China has already tightened reserve requirements five times to curb borrowing, with little effect on the speculative fever sweeping the population. A million people opened stock trading accounts last week alone. The Shanghai market is up 130% over the past year.

"The economy is still on tear, and the authorities are going to have to work harder to slow growth down," said Peter Morgan, HSBC's chief Asia economist.

It is unclear whether Beijing has now moved from gradual tightening to an all-out campaign to stop the investment bubble before it is too late, but the harsher tone caused an initial flight to safety across Asia. The yen jumped as speculators trimmed exposure to the carry trade.

In London, mining shares fell on fears that a Chinese slowdown will damp the country's explosive demand for metals. Antofagasta closed down 1.92%, Vedanta was off 1.86%, and Xstrata fell 1.39%.

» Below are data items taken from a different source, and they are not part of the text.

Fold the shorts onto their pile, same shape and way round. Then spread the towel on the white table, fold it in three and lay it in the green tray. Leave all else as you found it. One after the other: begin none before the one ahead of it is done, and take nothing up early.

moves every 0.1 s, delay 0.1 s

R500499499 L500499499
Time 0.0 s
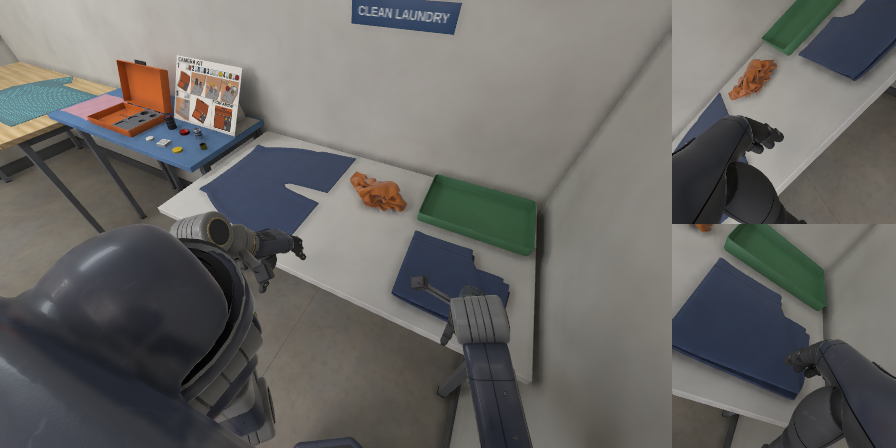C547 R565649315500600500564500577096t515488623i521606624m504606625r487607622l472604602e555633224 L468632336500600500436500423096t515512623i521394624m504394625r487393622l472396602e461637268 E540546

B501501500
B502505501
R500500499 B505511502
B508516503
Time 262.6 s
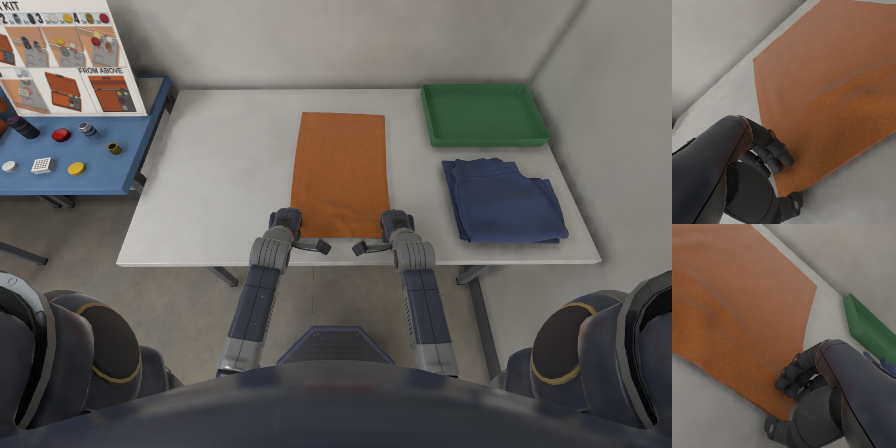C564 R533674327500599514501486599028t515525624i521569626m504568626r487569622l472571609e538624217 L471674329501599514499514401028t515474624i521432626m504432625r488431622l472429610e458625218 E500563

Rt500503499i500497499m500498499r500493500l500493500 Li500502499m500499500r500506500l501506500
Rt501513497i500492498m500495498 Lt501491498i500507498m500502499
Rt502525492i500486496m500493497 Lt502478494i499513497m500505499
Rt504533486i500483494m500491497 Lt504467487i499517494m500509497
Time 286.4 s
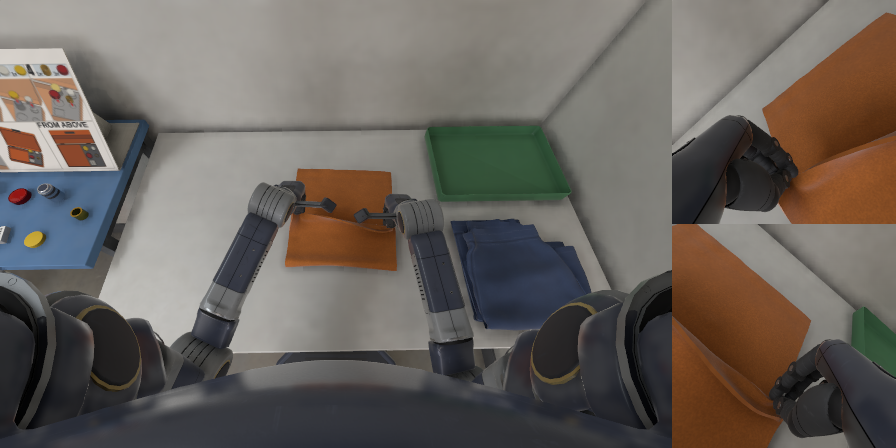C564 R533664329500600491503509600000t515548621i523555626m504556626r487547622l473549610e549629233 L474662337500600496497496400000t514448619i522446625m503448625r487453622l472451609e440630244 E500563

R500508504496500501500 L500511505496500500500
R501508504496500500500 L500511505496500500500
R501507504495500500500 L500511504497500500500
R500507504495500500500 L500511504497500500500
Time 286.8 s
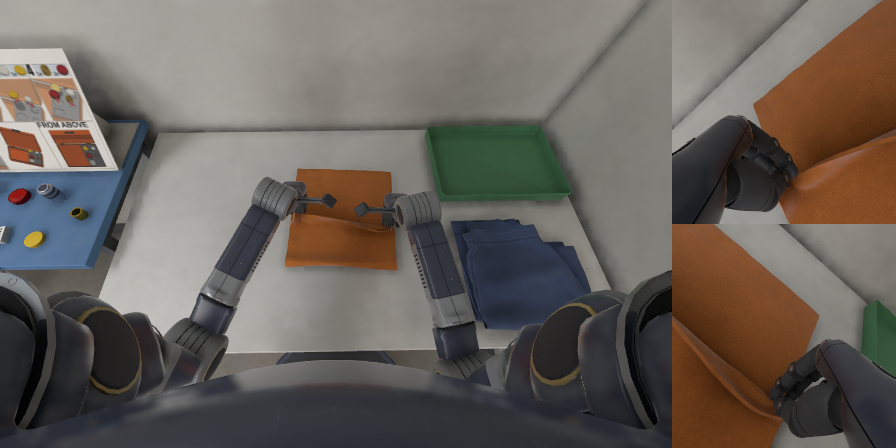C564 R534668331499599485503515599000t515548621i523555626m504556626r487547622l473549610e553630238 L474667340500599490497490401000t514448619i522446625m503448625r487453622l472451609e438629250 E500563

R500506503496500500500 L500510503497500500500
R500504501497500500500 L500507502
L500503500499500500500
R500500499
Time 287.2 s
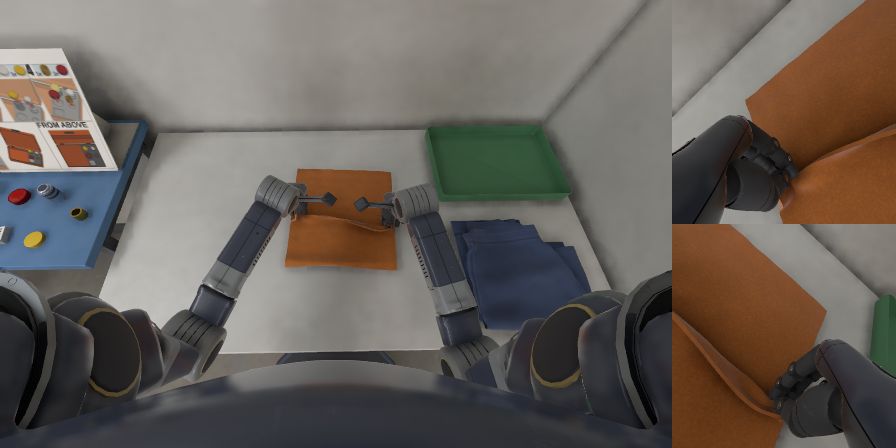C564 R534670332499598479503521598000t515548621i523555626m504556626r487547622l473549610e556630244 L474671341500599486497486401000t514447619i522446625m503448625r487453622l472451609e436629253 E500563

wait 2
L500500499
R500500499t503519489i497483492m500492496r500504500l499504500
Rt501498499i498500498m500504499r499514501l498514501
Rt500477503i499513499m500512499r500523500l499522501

"We're going to lose one of the key motors of world growth, especially for commodities, and that's extremely worrying," said Albert Edwards, global strategist at Dresdner Kleinwort. "People have been assuming that it doesn't matter if the U.S. slows down since Europe and Asia will keep on going. We think this is a triumph of hope over experience. The historical data show that this sort of decoupling never lasts long, and Japan is already looking soggy," he said.

China tends to rely on fuel, electricity, and land controls, or permit rationing. But Beijing's control over 170,000 politically managed state bodies is more fiction than reality. The party officials have already accumulated $800 billion in bad debts.